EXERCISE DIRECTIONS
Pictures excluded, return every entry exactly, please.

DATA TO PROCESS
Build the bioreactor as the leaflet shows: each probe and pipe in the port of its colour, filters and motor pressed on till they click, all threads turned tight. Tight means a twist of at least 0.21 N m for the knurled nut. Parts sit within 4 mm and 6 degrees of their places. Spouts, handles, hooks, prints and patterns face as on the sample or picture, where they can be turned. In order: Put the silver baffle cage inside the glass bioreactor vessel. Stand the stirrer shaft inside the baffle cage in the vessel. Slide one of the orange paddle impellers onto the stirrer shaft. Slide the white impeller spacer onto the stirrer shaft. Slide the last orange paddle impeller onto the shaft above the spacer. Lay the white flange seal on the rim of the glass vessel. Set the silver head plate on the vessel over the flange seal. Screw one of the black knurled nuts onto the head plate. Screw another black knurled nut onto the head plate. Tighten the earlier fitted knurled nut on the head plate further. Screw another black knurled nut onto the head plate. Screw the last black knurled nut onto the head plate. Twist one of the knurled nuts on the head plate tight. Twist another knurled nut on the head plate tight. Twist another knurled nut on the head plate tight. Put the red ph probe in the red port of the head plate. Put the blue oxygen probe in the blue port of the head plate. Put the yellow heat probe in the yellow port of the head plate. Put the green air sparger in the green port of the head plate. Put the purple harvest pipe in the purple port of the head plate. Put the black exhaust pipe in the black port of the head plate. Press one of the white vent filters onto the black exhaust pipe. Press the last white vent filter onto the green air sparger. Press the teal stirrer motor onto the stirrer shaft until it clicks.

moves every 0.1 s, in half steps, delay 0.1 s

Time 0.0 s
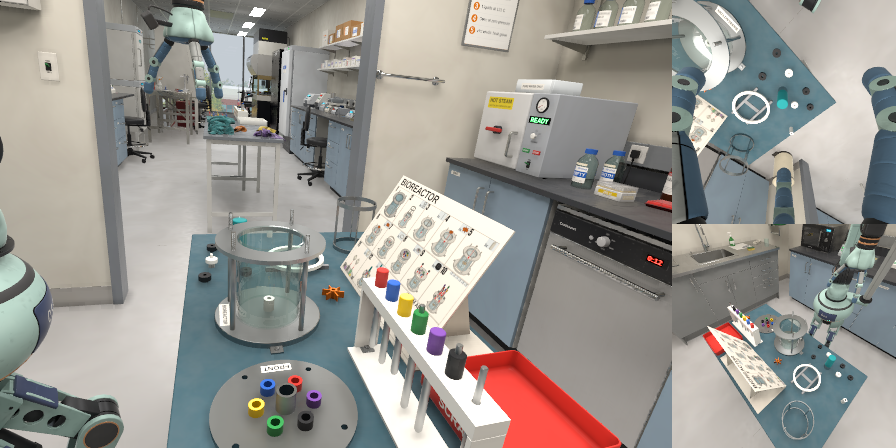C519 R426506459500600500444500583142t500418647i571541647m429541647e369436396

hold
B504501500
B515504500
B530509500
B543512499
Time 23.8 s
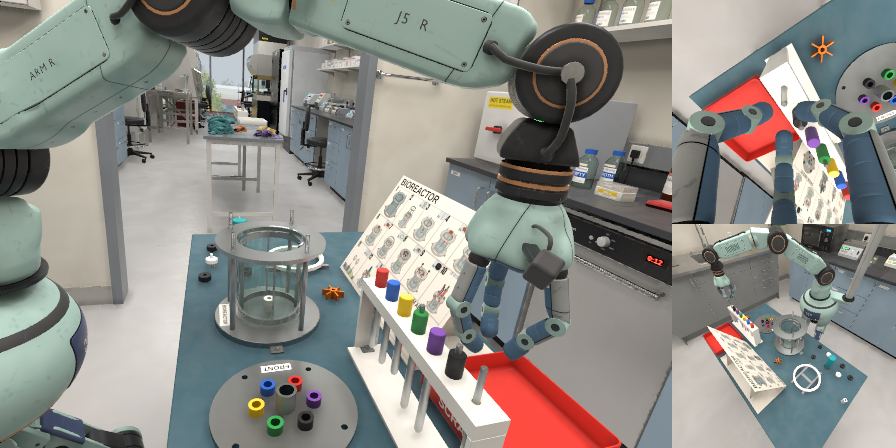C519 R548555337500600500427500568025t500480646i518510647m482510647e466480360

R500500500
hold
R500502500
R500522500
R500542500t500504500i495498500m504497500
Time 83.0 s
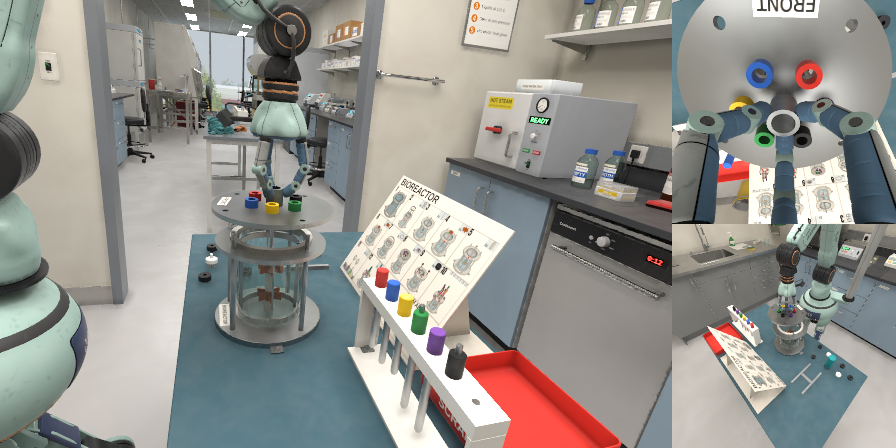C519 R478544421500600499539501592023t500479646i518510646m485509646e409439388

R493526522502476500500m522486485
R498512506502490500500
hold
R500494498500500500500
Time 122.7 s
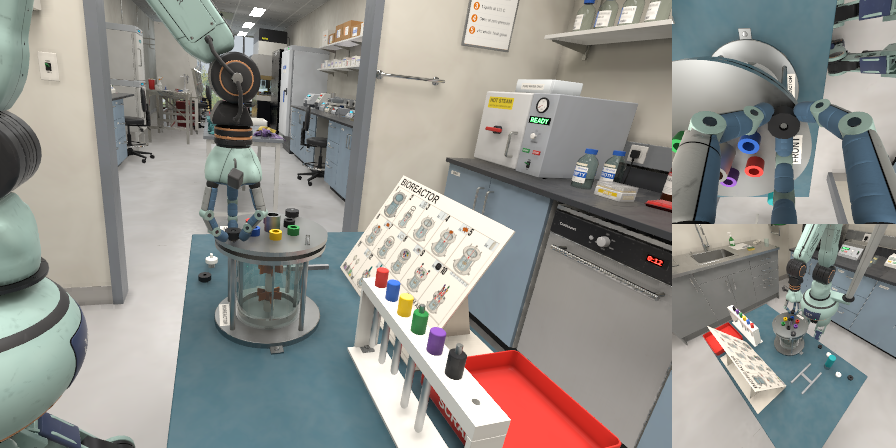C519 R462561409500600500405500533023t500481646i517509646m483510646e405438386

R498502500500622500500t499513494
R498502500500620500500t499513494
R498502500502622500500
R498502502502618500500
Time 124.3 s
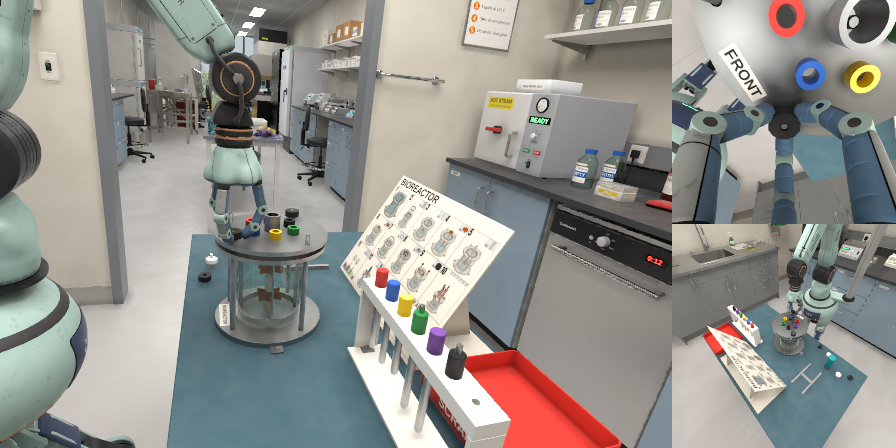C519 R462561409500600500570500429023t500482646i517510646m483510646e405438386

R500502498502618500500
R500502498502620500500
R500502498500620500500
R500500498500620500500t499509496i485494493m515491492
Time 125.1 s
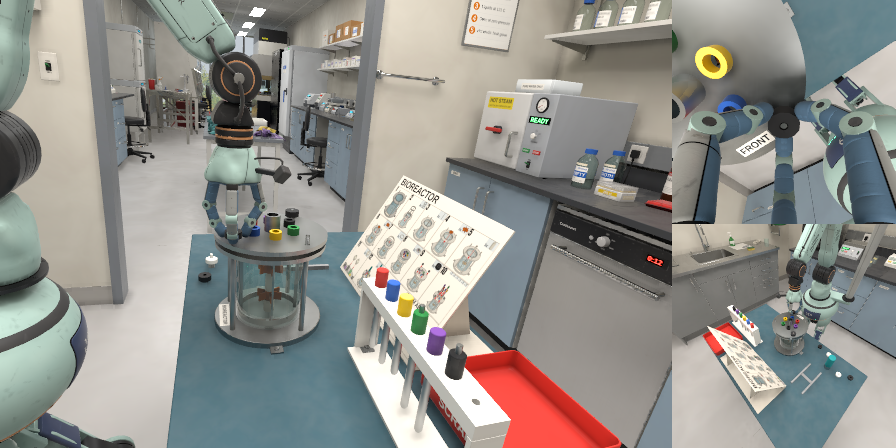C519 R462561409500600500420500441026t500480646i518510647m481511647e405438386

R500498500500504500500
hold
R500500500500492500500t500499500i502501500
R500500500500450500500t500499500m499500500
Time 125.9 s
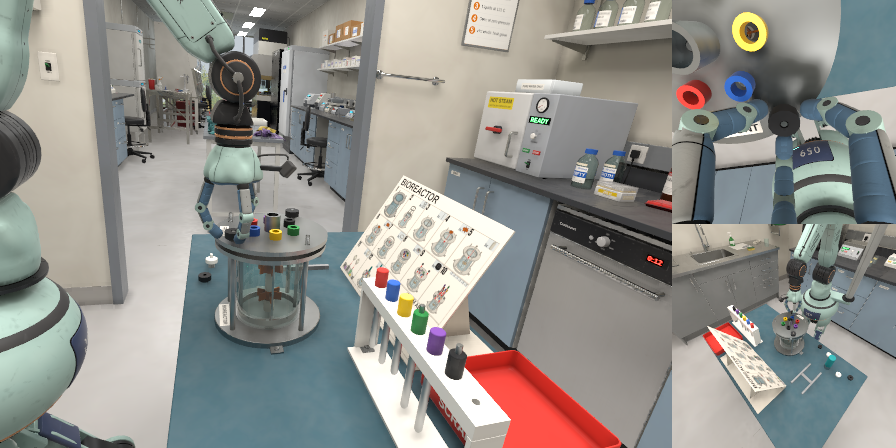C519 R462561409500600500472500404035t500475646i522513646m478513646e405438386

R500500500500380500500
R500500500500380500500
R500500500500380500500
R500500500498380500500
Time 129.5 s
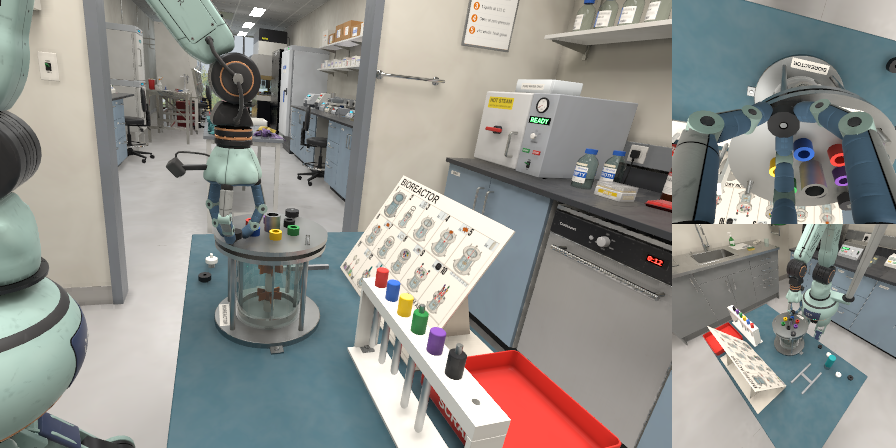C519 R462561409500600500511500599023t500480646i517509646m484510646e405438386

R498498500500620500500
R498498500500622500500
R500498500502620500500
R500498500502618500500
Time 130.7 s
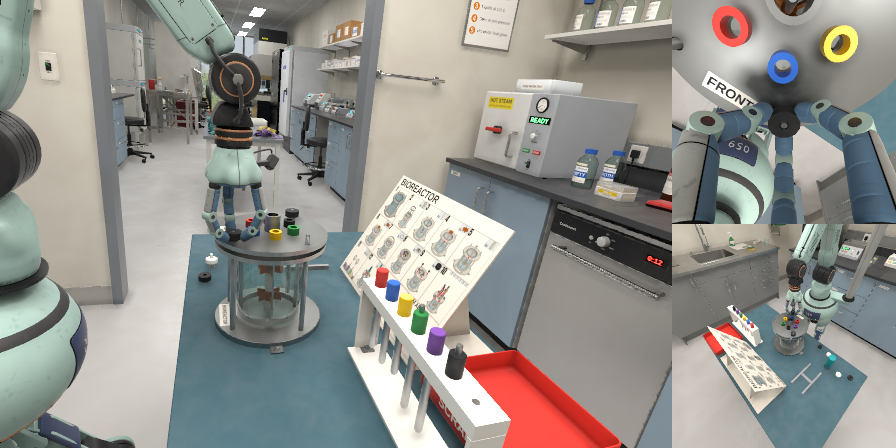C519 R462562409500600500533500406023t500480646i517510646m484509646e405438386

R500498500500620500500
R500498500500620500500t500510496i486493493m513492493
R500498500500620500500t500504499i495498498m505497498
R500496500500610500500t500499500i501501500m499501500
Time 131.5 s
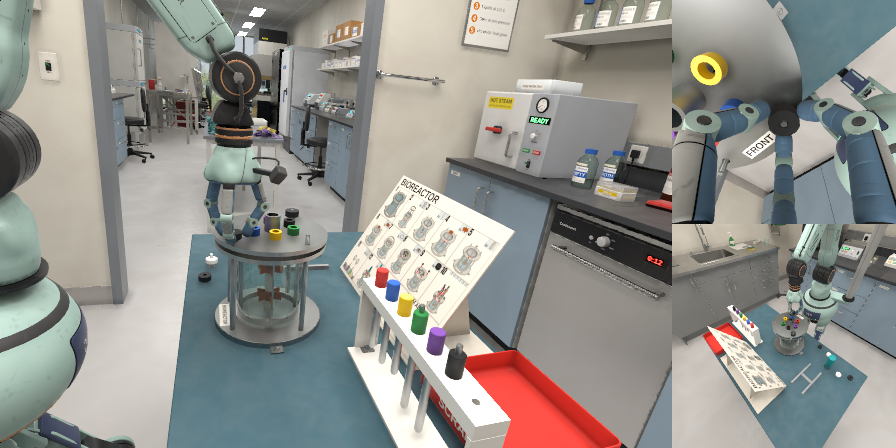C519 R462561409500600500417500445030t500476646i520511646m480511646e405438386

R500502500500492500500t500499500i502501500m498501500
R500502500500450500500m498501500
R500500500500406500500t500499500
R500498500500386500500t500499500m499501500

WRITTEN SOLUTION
Build the bioreactor as the leaflet shows: each probe and pipe in the port of its colour, filters and motor pressed on till they click, all threads turned tight. Tight means a twist of at least 0.21 N m for the knurled nut. Parts sit within 4 mm and 6 degrees of their places. Spouts, handles, hooks, prints and patterns face as on the sample or picture, where they can be turned. In order: Put the silver baffle cage inside the glass bioreactor vessel. Stand the stirrer shaft inside the baffle cage in the vessel. Slide one of the orange paddle impellers onto the stirrer shaft. Slide the white impeller spacer onto the stirrer shaft. Slide the last orange paddle impeller onto the shaft above the spacer. Lay the white flange seal on the rim of the glass vessel. Set the silver head plate on the vessel over the flange seal. Screw one of the black knurled nuts onto the head plate. Screw another black knurled nut onto the head plate. Tighten the earlier fitted knurled nut on the head plate further. Screw another black knurled nut onto the head plate. Screw the last black knurled nut onto the head plate. Twist one of the knurled nuts on the head plate tight. Twist another knurled nut on the head plate tight. Twist another knurled nut on the head plate tight. Put the red ph probe in the red port of the head plate. Put the blue oxygen probe in the blue port of the head plate. Put the yellow heat probe in the yellow port of the head plate. Put the green air sparger in the green port of the head plate. Put the purple harvest pipe in the purple port of the head plate. Put the black exhaust pipe in the black port of the head plate. Press one of the white vent filters onto the black exhaust pipe. Press the last white vent filter onto the green air sparger. Press the teal stirrer motor onto the stirrer shaft until it clicks.

moves every 0.1 s, in half steps, delay 0.1 s

Time 0.0 s
C519 R426506459500600500444500583142t500418647i571541647m429541647e369436396

hold
B504501500
B515504500
B530509500
B543512499
Time 23.8 s
C519 R548555337500600500427500568025t500480646i518510647m482510647e466480360

R500500500
hold
R500502500
R500522500
R500542500t500504500i495498500m504497500
Time 83.0 s
C519 R478544421500600499539501592023t500479646i518510646m485509646e409439388

R493526522502476500500m522486485
R498512506502490500500
hold
R500494498500500500500
Time 122.7 s
C519 R462561409500600500405500533023t500481646i517509646m483510646e405438386

R498502500500622500500t499513494
R498502500500620500500t499513494
R498502500502622500500
R498502502502618500500
Time 124.3 s
C519 R462561409500600500570500429023t500482646i517510646m483510646e405438386

R500502498502618500500
R500502498502620500500
R500502498500620500500
R500500498500620500500t499509496i485494493m515491492
Time 125.1 s
C519 R462561409500600500420500441026t500480646i518510647m481511647e405438386

R500498500500504500500
hold
R500500500500492500500t500499500i502501500
R500500500500450500500t500499500m499500500
Time 125.9 s
C519 R462561409500600500472500404035t500475646i522513646m478513646e405438386

R500500500500380500500
R500500500500380500500
R500500500500380500500
R500500500498380500500
Time 129.5 s
C519 R462561409500600500511500599023t500480646i517509646m484510646e405438386

R498498500500620500500
R498498500500622500500
R500498500502620500500
R500498500502618500500
Time 130.7 s
C519 R462562409500600500533500406023t500480646i517510646m484509646e405438386

R500498500500620500500
R500498500500620500500t500510496i486493493m513492493
R500498500500620500500t500504499i495498498m505497498
R500496500500610500500t500499500i501501500m499501500
Time 131.5 s
C519 R462561409500600500417500445030t500476646i520511646m480511646e405438386

R500502500500492500500t500499500i502501500m498501500
R500502500500450500500m498501500
R500500500500406500500t500499500
R500498500500386500500t500499500m499501500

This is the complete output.